Here’s the thing. It doesn’t just make the game “easier,” it makes the game better. You might as well make the controls clunkier and less intuitive in higher difficulty levels if you really think that’s what we want. Sure, it makes the game harder, but for all the wrong reasons.

So yeah, I’m kind of ambivalent towards this game right now. Really cool concept, but it also seems screwy.


6 responses

  1. JPH, have you watched Hitmas these past few days?

    The idea behind limiting mid-mission saves is that it limits the amount of errors you’re allowed to make. If you choose to play on ‘Pro’, the game basically folds its arms, sits back and goes ‘Oh, you’re a Pro, aren’t you? Well, Pros don’t make mistakes. So just show me you can complete these levels without making any mistakes!

    Whether or not it’s a good design decision I can’t really comment on, because I’ve only ever had second-hand Hitman.

    July 2, 2011 at 8:04 AM

    • Sumanai

      I would’ve just attributed it to the thinking of “quicksave/load spamming ruins the feeling, so instead of showing or asking for self-restraint we’ll just prevent it”.

      July 14, 2011 at 10:50 AM

  2. Littaly

    Hitman: Blood Money is a bloody brilliant game if you ask me. Sure, it’s a far from perfect, and it doesn’t let you improvise quite as much as it wants you to believe. But just the way it makes you plan your moves and take in your surroundings makes it a pretty engaging game. It will test your patience more than a few times though, and not always on purpose either :-/

    The limited amount of saves feel logical to me, if you could save your game after every step, that wouldn’t just take the challenge out of it, it would take a lot of the tension out of it as well. It increases the stakes, puts more pressure on you to plan more carefully, keep your focus and not screw up your next move. But yeah, as far as a way of increasing difficulty it’s a bit cheap.

    July 2, 2011 at 8:34 AM

    • JPH

      It doesn’t just make the game more tense when I know that if I screw up now I’ll have to go all the way back to the start of the level. It makes the game annoying and frustrating for me.

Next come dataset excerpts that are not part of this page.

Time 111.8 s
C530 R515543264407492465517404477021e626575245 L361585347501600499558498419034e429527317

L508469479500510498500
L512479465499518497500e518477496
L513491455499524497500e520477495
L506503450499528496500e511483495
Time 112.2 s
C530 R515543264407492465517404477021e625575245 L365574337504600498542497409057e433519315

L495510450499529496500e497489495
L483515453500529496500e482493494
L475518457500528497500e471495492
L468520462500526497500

      It also must be hard on people who don’t have time to sit down for an hour or two to play a game and can only play games in bite-sized chunks (there are a lot of people like that, you know). Especially since even if you’re playing on easy mode, your saves will be deleted if you exit mid-level.

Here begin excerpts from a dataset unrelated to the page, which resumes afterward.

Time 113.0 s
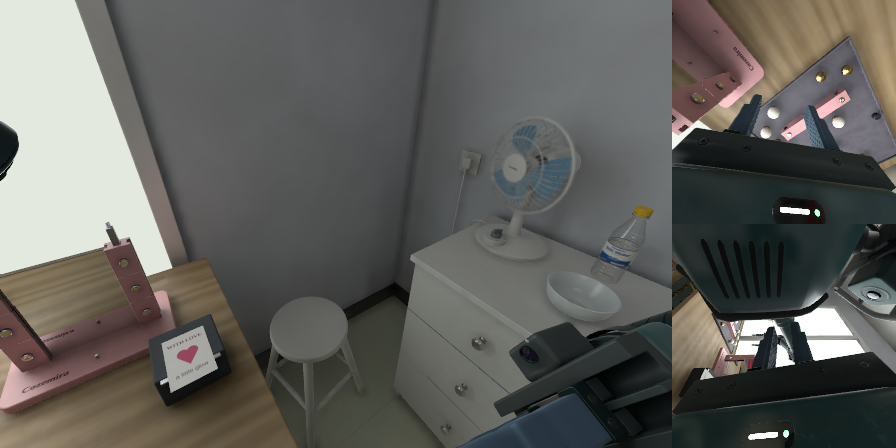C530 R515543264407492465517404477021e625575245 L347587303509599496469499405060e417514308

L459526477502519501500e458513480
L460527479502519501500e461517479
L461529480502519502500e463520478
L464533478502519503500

      So yeah. I still think it’s a bad design choice. I’ve never been happy about a game not having quicksaving, but in a lot of games I can begrudgingly accept it. It’s harder to forgive Io Interactive when they clearly designed a quicksave function, and then made sure you can’t use it properly. It’s almost like they were trying to spite me.

      July 3, 2011 at 1:20 AM

  3. With Hitman, you have to expect to be doing things over and over as you repeatedly fail miserably. Unlike with most games, I find it works here as finding out a sneaky way to carry out your objectives is great fun.

    July 2, 2011 at 12:24 PM

  4. Well to be honest, I really think you just suck at the game, because I´ve been playing hitman since the second game (silent assasin) and if you think BM or Contracts are bugged, try to play this. I mean it:D anyway with some training, you would be possible to get 99% of the missions without a single bullet shot.
    I really like your blog (discovered it today) but thing that drives me crazy is how you sometimes judge games just after four missions, two hours and stuff. I don´t blame you that you don´t like Morrowind for example – your choice of course!
    Anyway, good luck and keep the page on!